It's Monday and it definitely feels like one.
I was listening to the radio and they were playing Jackson Browne's The Pretender this morning... which was the perfect song for a day when you've got to just...
"get up and do it again... amen"
I'm dragging... both physically and emotionally. I'm not going into it, but stuff is really getting to me and I'm SO glad I have the distraction of my online class. I'm really feeling good about what's happening there. It's exciting to see the things developing through the activities. It makes me smile and makes me feel good about what I'm doing.
I hope that the people participating are feeling as good about it as I am. It's not an easy process, challenging yourself, going outside your comfort zone... but it's good for us.
I've got an assignment bead to work on this week and I'm hoping to find time before Friday. I'm out of town for the weekend, so I need to make sure that I've got it done before I go. It's a really interesting assignment (if I do say so myself) and I can't wait to see how people interpret it. It's more esoteric and emotional in nature than the other assignments, so it's either going to be a hit or a bomb. I've not done this one before in one of my classes, so this is a test. I think it could be really cool though... so hopefully it won't be a bomb.

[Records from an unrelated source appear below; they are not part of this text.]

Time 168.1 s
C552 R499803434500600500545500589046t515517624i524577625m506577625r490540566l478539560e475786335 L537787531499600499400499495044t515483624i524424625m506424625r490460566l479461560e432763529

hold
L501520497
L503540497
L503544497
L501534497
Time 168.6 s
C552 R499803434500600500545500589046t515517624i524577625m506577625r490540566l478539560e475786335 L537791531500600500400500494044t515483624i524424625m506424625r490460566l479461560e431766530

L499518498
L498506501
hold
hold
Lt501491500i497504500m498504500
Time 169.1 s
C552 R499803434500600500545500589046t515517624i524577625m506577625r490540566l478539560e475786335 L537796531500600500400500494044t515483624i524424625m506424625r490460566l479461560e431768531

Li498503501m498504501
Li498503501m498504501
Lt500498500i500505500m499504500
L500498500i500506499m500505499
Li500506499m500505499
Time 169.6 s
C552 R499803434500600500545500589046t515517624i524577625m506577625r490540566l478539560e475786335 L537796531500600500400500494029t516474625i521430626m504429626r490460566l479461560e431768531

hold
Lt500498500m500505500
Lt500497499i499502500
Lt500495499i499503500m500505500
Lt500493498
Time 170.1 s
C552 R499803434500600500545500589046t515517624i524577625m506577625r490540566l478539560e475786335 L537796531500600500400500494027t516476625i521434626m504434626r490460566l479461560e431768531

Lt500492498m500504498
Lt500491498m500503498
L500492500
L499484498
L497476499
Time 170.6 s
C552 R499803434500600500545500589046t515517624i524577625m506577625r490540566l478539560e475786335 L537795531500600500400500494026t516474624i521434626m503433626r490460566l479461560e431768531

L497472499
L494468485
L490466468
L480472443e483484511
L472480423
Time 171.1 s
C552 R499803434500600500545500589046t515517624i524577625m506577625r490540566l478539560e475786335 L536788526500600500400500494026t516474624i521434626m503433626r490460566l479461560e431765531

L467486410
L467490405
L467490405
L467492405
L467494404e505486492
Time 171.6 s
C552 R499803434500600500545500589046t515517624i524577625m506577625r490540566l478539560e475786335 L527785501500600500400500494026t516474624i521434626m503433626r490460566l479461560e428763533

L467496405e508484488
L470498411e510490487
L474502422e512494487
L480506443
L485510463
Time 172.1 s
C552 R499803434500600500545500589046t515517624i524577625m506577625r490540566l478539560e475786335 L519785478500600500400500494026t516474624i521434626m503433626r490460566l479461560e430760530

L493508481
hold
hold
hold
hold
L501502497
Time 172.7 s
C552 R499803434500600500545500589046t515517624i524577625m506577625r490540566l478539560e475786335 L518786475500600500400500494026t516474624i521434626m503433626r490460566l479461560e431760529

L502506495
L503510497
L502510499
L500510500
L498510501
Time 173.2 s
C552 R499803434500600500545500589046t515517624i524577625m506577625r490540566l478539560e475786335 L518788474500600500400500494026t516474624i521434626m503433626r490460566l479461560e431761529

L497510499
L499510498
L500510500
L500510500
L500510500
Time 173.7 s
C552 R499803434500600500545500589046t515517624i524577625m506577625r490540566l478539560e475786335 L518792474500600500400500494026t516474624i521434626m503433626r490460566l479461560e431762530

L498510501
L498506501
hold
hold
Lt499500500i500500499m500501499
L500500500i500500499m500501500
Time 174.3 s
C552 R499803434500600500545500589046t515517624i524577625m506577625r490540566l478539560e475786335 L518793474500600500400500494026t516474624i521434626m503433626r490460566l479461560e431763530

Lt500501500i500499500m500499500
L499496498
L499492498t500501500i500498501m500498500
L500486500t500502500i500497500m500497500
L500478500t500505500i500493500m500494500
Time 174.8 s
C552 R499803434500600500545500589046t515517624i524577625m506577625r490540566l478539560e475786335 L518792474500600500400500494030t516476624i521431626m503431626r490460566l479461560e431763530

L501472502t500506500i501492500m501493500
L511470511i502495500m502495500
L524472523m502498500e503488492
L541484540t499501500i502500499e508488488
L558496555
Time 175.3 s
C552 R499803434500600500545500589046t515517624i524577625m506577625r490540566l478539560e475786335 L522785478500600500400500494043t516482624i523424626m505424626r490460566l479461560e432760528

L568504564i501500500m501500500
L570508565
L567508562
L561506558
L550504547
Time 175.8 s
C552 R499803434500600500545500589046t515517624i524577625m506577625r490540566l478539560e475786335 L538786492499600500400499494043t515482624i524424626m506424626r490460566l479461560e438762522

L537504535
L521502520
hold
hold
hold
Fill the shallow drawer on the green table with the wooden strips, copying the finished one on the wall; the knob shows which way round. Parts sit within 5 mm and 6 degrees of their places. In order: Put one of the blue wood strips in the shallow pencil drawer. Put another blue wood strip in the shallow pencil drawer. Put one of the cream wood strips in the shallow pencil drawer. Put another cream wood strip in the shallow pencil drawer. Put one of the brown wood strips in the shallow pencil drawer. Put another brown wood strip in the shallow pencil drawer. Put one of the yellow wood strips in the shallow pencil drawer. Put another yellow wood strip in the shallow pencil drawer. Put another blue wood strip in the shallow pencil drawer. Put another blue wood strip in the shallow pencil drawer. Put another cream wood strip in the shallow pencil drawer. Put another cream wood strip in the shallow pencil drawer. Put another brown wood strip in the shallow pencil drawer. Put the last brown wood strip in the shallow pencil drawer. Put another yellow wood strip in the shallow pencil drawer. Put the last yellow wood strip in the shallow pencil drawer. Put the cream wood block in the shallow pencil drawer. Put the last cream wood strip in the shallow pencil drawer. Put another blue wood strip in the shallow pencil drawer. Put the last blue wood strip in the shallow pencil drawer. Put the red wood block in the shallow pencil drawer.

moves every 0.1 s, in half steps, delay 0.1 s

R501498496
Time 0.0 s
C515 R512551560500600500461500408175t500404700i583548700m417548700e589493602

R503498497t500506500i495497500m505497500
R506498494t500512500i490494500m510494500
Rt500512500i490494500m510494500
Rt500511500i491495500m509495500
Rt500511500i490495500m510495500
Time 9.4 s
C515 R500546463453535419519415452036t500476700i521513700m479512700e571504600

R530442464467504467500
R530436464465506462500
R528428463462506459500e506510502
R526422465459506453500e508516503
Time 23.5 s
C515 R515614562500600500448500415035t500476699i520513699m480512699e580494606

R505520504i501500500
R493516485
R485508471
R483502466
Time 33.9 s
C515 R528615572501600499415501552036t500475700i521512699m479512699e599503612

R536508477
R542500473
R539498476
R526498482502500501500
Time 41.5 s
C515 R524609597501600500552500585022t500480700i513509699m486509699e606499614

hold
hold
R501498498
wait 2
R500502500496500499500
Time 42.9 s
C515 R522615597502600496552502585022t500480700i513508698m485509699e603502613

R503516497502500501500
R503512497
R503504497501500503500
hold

ok... need to go "struggle for the legal tender" in the words of Mr. Browne.
tiny blah blah blah...
coffee - no, but I probably should have. I'm trying to eliminate starbucks from my daily routine to save money and just prove that i'm stronger than my habit... BUT it's not going so well.
music - no... I turned it off after Jackson Browne was on. I like that song and it's sort of haunting, so I've just got it on "repeat" in my head.